A esas mujeres adictas a las creaciones del guipuzcoano se las apodaba «las balenciagas». En esa categoría podríamos englobar también a las artistas de cine que mataban por sus diseños, como Marlene Dietrich, quien declararía:
«A mí jamás me tomó una medida, pero sus vestidos me quedaban perfectos». A la Dietrich, Balenciaga la arregló para sus presentaciones y conciertos, así como en algunas de sus apariciones en la gran pantalla, por ejemplo en la película Encuentro en París. La mexicana María Félix vistió del modista en La estrella vacía y Sara Montiel en Pecado de amor. Isabel Garcés, actriz española como la Montiel, exigía por contrato que sus vestidos llevaran la firma del vasco (luego se los quedaba, y así fue como compuso un fondo de armario formidable, lo cual no deja de tener su mérito). Otras estrellas del celuloide que lucieron sus propuestas fueron Rita Hayworth, Lauren Bacall, Elizabeth Taylor, Ginger Rogers, Ingrid Bergman, Romy Schneider… La lista es apabullante.

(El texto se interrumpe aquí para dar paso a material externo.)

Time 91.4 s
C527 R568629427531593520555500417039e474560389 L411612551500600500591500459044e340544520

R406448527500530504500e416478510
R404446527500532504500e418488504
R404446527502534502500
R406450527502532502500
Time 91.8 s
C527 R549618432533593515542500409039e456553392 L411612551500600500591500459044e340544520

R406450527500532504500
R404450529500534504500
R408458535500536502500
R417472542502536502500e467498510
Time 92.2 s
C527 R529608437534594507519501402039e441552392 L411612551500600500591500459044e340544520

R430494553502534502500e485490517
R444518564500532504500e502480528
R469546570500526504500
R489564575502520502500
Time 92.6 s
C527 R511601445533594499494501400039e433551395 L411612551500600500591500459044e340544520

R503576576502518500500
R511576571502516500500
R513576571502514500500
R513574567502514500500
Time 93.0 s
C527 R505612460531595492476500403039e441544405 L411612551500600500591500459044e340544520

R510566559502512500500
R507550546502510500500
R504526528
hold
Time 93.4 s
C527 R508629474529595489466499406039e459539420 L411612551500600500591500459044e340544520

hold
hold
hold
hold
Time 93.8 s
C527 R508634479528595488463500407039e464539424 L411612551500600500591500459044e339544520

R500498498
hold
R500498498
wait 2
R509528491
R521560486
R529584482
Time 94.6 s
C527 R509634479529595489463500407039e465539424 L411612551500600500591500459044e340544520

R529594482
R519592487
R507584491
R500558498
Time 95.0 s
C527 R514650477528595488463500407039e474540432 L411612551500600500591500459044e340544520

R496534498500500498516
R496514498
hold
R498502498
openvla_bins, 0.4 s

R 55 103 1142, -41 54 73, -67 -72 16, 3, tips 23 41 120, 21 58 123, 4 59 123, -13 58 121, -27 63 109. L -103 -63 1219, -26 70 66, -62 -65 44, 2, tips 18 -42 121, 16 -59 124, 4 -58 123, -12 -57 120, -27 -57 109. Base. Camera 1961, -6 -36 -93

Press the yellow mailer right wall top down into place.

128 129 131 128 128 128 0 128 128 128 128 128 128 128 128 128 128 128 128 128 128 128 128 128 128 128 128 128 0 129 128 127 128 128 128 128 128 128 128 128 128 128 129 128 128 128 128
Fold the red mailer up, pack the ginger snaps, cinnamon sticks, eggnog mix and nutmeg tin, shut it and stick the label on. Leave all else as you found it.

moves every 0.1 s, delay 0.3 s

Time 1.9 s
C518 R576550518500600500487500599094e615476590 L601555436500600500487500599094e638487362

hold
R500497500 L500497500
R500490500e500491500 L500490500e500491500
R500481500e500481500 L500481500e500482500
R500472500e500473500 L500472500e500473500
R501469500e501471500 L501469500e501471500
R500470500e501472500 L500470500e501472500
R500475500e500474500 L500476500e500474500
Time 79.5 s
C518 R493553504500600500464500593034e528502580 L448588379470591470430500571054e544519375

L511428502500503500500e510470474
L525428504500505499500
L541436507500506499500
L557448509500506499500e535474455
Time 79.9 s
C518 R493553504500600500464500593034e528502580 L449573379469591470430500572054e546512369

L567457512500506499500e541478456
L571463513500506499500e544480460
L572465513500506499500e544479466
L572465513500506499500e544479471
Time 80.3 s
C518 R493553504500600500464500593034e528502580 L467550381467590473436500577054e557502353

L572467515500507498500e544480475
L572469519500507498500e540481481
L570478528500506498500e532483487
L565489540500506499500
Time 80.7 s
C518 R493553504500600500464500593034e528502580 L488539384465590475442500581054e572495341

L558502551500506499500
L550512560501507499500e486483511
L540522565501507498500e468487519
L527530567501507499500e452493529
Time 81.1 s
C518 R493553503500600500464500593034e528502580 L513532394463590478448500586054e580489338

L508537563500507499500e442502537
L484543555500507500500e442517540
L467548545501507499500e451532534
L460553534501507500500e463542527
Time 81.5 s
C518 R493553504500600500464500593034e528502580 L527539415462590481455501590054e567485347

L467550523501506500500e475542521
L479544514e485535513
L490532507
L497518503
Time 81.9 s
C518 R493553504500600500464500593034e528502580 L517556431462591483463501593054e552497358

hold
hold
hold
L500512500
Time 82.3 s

¿Cómo consiguió un hombre salido de un modesto pueblo costero español fascinar a esa pléyade de mujeres que podían vestirse donde les viniera en gana? Tal vez la clave esté en la perfección y la calidad. O en el rasgo diferencial de todo lo que salía de su cabeza. «Ver sus colecciones me hacía llorar. Era asistir al nacimiento de una sinfonía», resumió Hubert de Givenchy. Es igualmente revelador lo que relató la editora de moda Diana Vreeland en sus memorias: «Una nunca sabía qué era lo que iba a ver en una presentación de Balenciaga. Una se desmayaba. Era posible estallar y morir. Recuerdo que en un desfile de principios de los años sesenta —organizado para las clientas más que para los compradores— Audrey Hepburn se giró hacia mí y me preguntó cómo es que no estaba echando espuma por la boca con lo que estaba viendo. Le contesté que intentaba parecer tranquila e indiferente porque, al fin y al cabo, pertenecía a la prensa. Al otro lado de la pasarela, Gloria Guinness se había deslizado silla abajo hasta el suelo. Todo el mundo estaba bajo el influjo del drama, de la espuma y los truenos. No sabíamos qué nos estaba pasando, fue glorioso. Bueno, lo que estaba pasando es que Balenciaga presentó por primera vez el maillot».
Frente a toda esa literatura de la Vreeland, el experto en moda Eloy Martínez de la Pera resume la razón del éxito del modista con una simple palabra: aspiracional. «En su época, toda mujer elegante deseaba poseer un Balenciaga, al igual que hoy todas las novias que pueden permitírselo ambicionan casarse con un Elie Saab o un Zuhair Murad», sentencia. La teoría del fotógrafo de moda Cecil Beaton, coetáneo de Cristóbal, era la siguiente: «Muchas mujeres creen ciegamente en el atrevido pero infalible talento de Balenciaga y se sienten guiadas desde el peligro a la seguridad en las corrientes y remolinos de las modas contemporáneas». Por cierto, esas mujeres fantásticas que creían ciegamente en el couturier español abonaban con gusto sus compras, según escribió Bettina Ballard: «Las clientas respetaban tanto la casa que no se les ocurría dejar de pagar sus facturas al momento o llegar tarde a las pruebas». Pero a muy pocas de ellas, poquísimas, las atendía él personalmente. Sonsoles de Icaza, la aristócrata que osó pedirle un descuento, fue una de sus grandes excepciones».